Profile Dr Anna Hiley

Age 40

Roles GP and chief executive of social enterprise Inclusion Healthcare CIC

Place of work Practices in Leicester and clinics and prisons around the city

Hours worked per week 45

 

 

 

6.00

I typically start the day by doing a five-mile run with my dog. I use the hour to plan for the day, anticipate what will come up in meetings and prepare to make key decisions. After working with Leicester’s primary care service for homeless patients, my team launched the social enterprise Inclusion Healthcare in September 2009 and am now chief executive. Our core business is delivering an APMS contract to treat Leicester’s 1,000 homeless patients across three clinics. However, offering care to homeless people is getting harder – many have moved from hostels to private lets dispersed all over the city – and homelessness is becoming an invisible problem.

8.30

I work three clinical sessions a week, but mornings are usually filled with meetings. Tuesday mornings are set aside for an update on Inclusion’s business developments, the financial position, feedback from the business units and any crucial staffing issues. 

11.30

I grab a coffee before our clinical excellence meeting with the key members of our new substance misuse service. At the moment, one of the big challenges is trying to get test results – for example, for blood-borne viruses – and follow-up treatment more quickly. We’d like to set up a patient record that staff could access across the city, but this raises issues of data protection and confidentiality.
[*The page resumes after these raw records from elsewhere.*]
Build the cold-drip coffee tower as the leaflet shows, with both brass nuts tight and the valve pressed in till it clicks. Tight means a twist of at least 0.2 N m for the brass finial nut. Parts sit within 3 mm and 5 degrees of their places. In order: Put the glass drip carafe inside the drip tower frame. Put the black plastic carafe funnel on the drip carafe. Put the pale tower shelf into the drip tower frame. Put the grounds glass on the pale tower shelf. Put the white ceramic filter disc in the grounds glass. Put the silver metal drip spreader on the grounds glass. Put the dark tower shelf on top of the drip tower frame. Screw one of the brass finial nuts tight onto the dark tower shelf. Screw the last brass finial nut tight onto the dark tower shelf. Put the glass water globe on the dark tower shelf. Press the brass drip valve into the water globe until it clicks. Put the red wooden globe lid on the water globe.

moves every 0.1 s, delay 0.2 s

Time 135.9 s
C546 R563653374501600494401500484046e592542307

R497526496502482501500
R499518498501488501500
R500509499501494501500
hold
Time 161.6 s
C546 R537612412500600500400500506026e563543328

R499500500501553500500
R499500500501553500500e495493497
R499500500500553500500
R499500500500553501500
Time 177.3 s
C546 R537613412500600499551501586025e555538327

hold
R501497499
We also look at performance data. Our substance misuse contract is partly funded on a payment by results tariff (for instance, for programme completion) and we never rely on that funding until results  have been achieved.
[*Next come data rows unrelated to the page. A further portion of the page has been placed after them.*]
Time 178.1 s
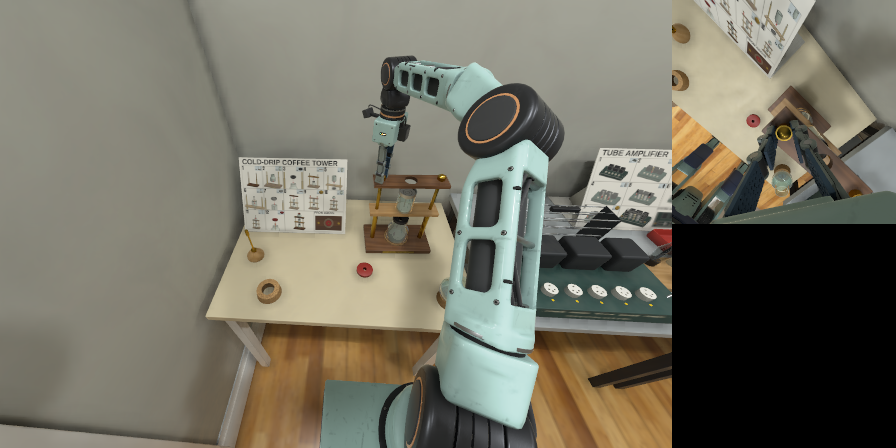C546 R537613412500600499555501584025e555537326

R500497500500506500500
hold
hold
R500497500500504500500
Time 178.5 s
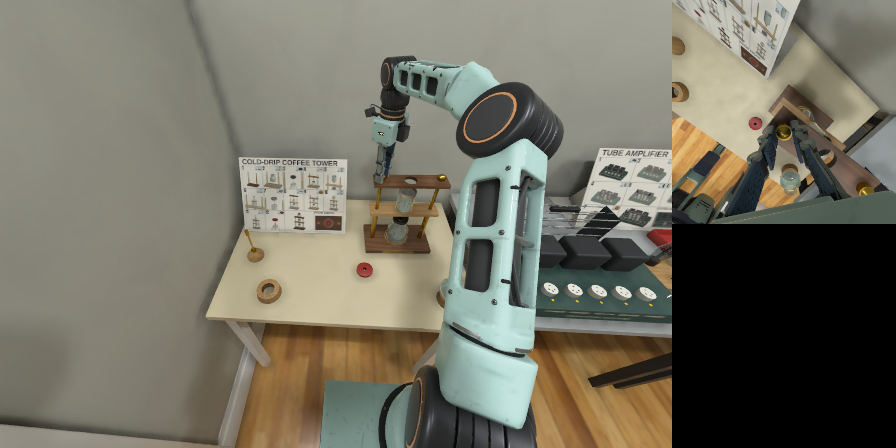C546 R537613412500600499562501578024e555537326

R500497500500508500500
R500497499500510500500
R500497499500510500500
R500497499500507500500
Once a month I also meet with my mentor. There is a huge difference between being a GP and a chief executive of a social enterprise. Leadership can be isolating. It has been a steep learning curve.

13.00

Today I will be chairing a case review meeting with a multidisciplinary team. There has never been proper training for GPs in substance misuse, and it overlaps with mental health, so these meetings are crucial so that GPs learn on the job.
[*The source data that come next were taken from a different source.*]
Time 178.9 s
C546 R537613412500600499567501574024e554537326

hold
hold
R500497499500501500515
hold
Treatment workers, GPSIs and nurse prescribers can also benefit from advice and support during the meeting, and as clinical governance lead, I can oversee quality of care.

15.00 

Next, I drive to the specialist criminal justice substance misuse clinic to work with service users in compulsory drug treatment. This includes anyone who the police or court have identified as having a substance misuse problem – for example, someone who has been caught shoplifting to fund their drug habit.

I enjoy doing assessments and review appointments with these patients and am constantly impressed by their resilience and capacity for change. Patient contact always reminds me why I am a GP.

18.30

Once or twice a week I cover an evening clinic for HMP Leicester’s integrated drug treatment service.

All new prisoners get a full assessment for drug and alcohol dependence followed by drug testing and prescribing for alcohol, benzodiazepine or opiate withdrawal symptoms. If they are dependent they will start to go into withdrawal within 24 hours, which is potentially life-threatening.

As a GP in prison, my conflict management skills have become very well developed. Being consistent and treating people with respect helps. It can be an advantage being a woman, because I can develop a different relationship with the male prisoners than a man could, and I feel less likely to get into threatening situations.

21.00

At home I catch up on emails and write another section of whatever report or board paper I’m working on, glass of wine in hand. Dealing with vulnerable groups such as we do can be difficult – the average life expectancy of a homeless person is still only in the mid-40s. But we do see people recover too – some even come back to be mentors to other patients with drug and alcohol problems.